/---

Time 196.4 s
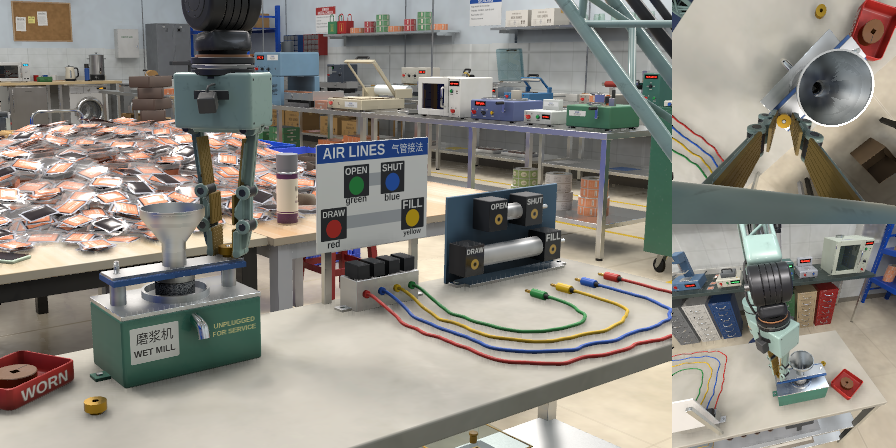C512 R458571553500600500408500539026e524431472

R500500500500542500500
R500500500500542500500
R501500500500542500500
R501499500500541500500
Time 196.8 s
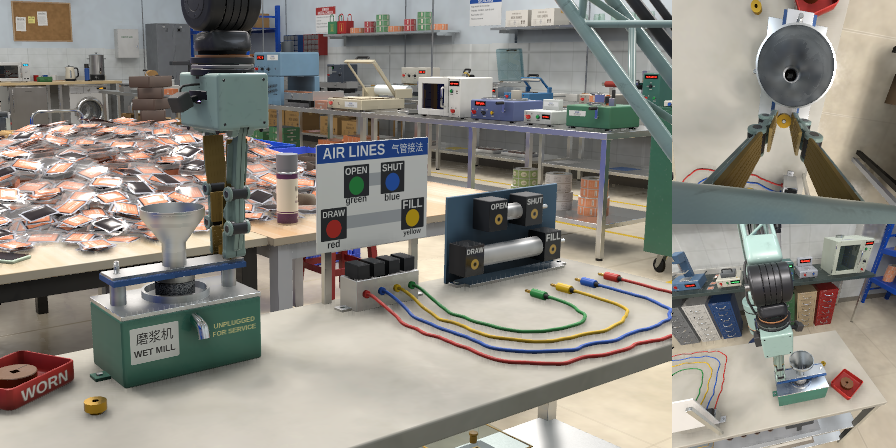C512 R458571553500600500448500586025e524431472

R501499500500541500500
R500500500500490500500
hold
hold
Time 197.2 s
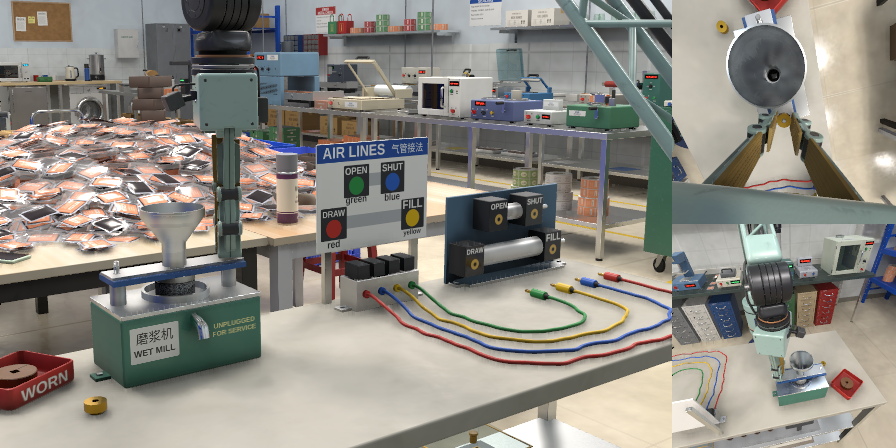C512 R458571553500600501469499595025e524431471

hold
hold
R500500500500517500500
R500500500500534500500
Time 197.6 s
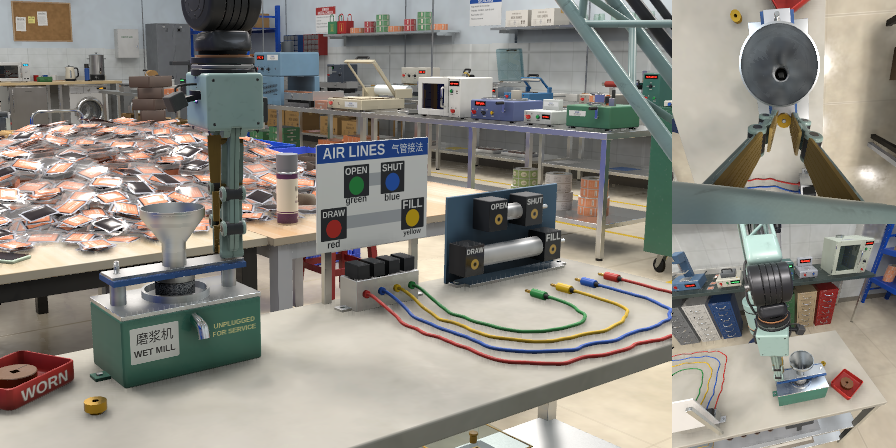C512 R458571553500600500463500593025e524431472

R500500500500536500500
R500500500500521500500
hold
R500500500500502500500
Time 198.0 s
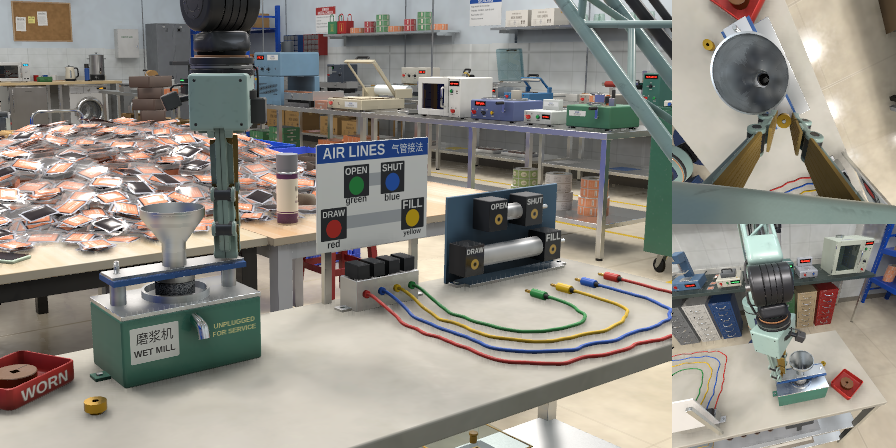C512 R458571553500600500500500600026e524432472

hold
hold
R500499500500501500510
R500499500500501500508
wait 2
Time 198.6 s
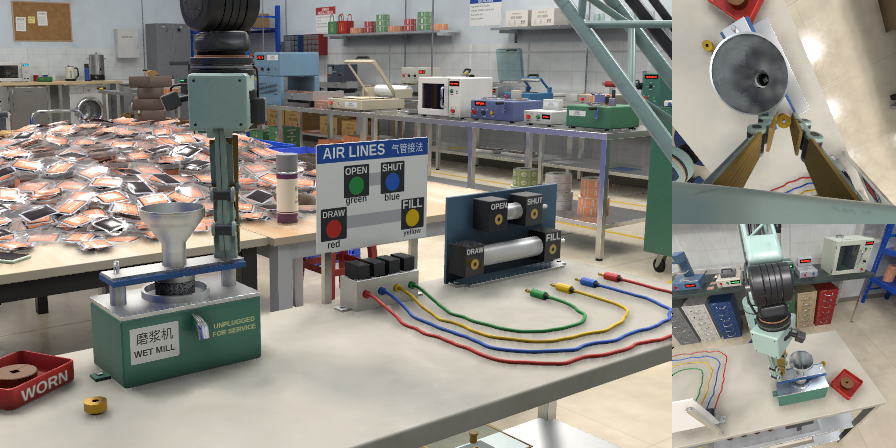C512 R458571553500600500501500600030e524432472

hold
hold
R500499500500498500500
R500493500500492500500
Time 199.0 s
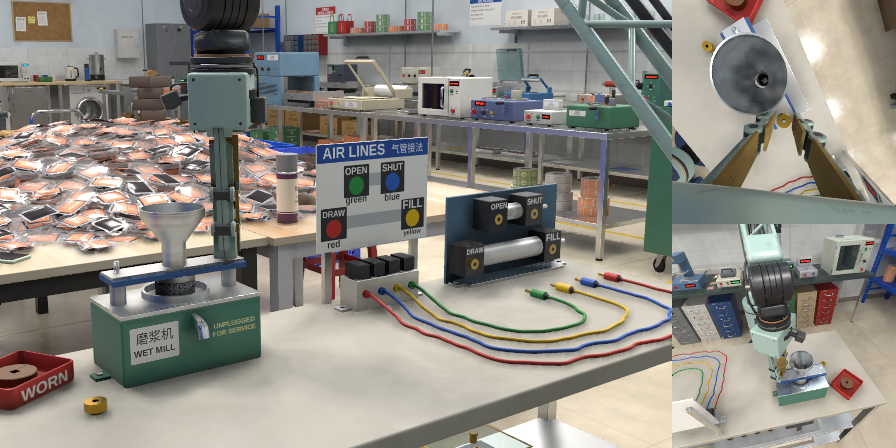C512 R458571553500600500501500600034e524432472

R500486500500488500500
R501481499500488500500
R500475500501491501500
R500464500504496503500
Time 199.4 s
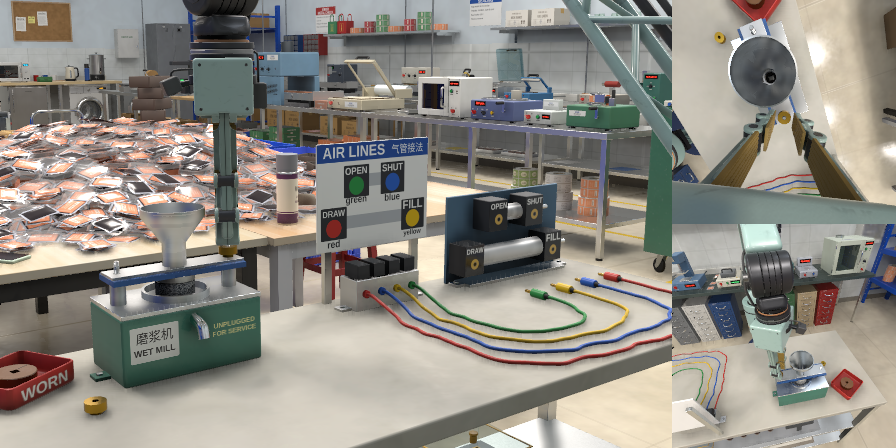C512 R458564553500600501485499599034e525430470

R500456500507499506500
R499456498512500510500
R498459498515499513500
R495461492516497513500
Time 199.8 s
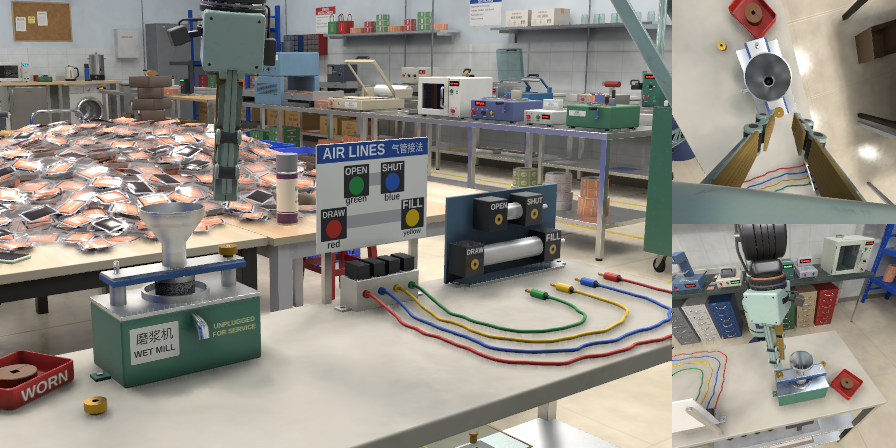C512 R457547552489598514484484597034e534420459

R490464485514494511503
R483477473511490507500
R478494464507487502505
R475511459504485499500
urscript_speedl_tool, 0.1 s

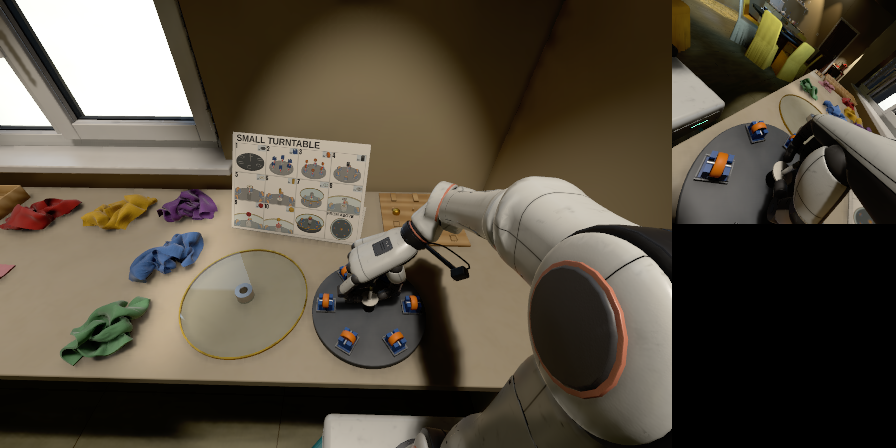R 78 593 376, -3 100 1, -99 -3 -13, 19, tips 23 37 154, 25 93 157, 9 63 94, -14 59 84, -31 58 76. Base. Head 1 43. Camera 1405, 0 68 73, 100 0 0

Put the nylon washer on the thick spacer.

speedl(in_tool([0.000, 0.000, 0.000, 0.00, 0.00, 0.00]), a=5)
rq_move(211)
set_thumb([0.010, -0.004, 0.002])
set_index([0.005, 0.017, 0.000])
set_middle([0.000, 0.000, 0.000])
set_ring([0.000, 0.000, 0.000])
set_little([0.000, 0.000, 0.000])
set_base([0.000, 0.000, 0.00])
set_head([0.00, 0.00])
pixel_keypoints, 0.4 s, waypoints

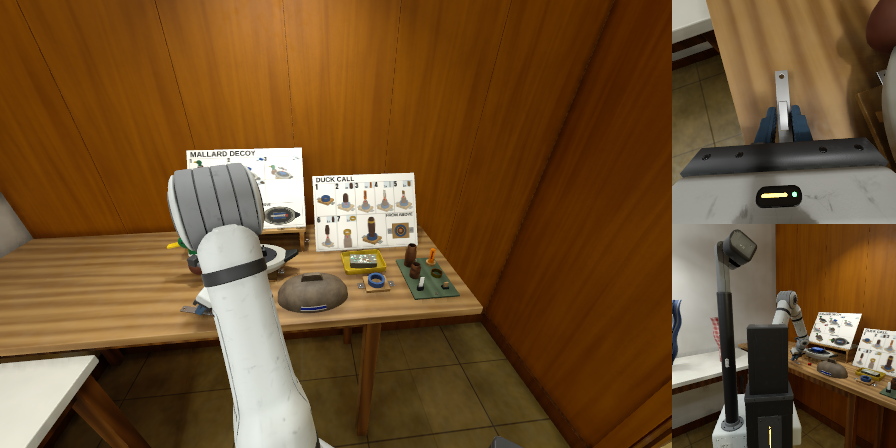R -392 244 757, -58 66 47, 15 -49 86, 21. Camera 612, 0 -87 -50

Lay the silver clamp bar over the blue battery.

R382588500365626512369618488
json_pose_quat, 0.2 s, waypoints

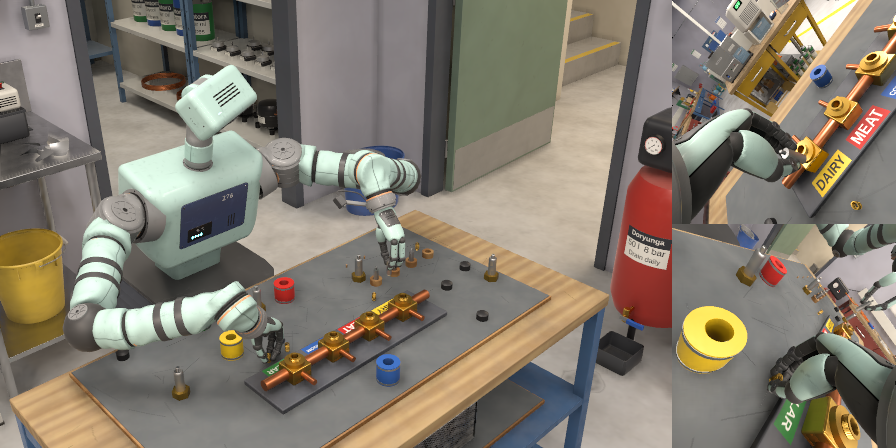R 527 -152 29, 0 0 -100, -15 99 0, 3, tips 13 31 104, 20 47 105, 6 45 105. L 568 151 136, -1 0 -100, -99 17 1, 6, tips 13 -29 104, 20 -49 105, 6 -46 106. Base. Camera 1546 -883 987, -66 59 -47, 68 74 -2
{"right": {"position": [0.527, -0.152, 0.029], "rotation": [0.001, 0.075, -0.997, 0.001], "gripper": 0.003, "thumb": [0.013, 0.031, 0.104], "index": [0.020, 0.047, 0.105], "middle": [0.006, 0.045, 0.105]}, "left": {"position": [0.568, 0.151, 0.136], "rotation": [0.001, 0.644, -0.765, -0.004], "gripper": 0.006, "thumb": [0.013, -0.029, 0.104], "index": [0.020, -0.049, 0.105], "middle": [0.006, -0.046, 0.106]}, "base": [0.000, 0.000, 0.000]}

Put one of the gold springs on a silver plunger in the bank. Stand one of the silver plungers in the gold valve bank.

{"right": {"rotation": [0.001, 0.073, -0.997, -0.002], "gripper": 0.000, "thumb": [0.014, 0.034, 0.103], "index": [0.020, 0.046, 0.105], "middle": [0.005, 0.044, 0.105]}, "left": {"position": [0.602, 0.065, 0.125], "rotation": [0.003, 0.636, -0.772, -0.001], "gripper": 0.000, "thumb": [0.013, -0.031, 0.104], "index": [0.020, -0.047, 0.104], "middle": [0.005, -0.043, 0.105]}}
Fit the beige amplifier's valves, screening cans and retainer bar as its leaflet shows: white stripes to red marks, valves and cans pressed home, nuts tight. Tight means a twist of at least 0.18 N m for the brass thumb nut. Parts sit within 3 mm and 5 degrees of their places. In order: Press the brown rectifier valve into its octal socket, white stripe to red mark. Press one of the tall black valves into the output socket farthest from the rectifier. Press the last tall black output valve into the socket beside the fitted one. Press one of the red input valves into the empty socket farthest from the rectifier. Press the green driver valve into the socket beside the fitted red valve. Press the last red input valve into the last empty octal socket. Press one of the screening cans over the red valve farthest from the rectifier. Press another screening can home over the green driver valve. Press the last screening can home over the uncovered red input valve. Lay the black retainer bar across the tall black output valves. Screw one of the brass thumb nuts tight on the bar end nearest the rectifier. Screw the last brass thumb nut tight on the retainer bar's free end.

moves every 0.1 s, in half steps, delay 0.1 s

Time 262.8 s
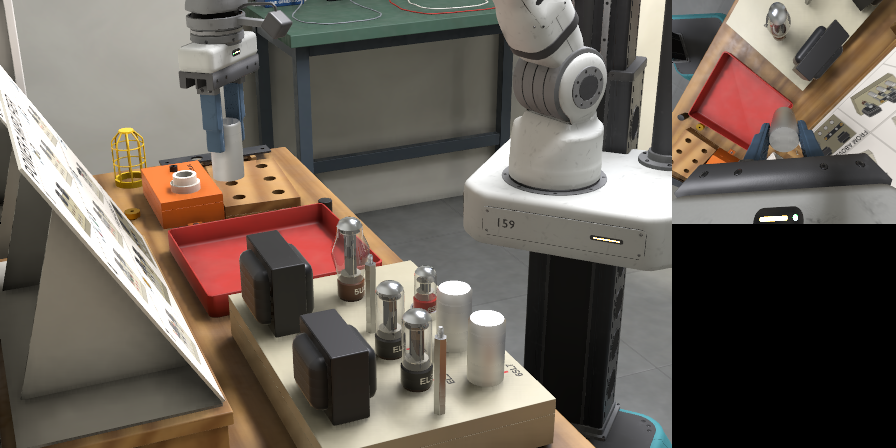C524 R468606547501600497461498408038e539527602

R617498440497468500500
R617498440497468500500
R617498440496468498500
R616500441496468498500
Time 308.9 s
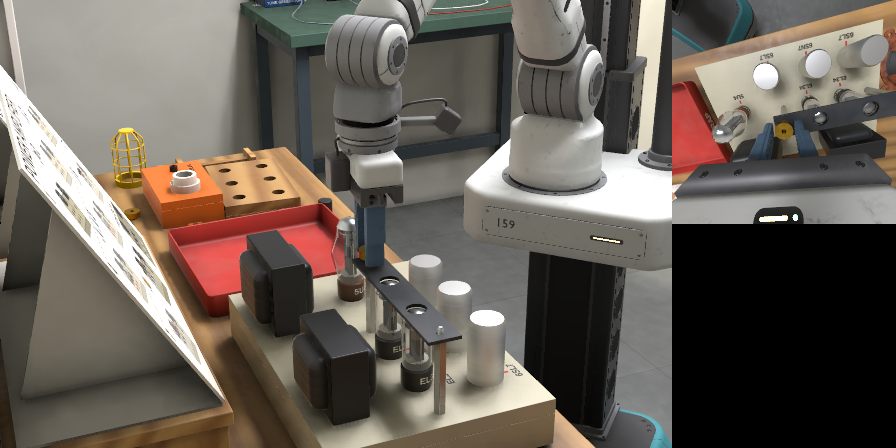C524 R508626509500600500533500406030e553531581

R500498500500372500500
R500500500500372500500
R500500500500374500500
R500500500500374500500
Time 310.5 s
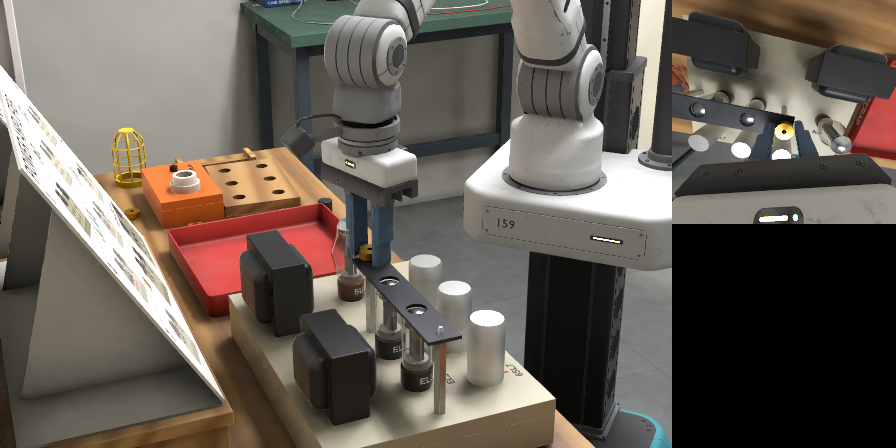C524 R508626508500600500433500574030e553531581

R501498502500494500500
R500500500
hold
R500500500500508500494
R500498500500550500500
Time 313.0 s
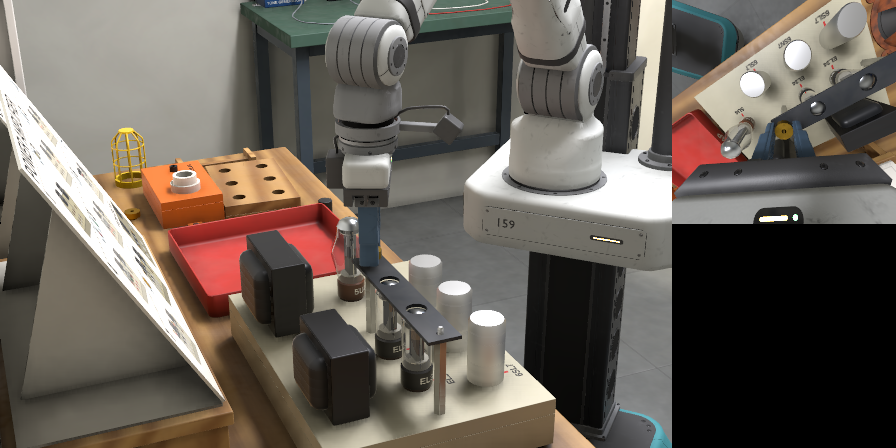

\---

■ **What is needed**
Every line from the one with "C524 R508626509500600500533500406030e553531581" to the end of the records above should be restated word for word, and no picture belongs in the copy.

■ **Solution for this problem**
C524 R508626509500600500533500406030e553531581

R500498500500372500500
R500500500500372500500
R500500500500374500500
R500500500500374500500
Time 310.5 s
C524 R508626508500600500433500574030e553531581

R501498502500494500500
R500500500
hold
R500500500500508500494
R500498500500550500500
Time 313.0 s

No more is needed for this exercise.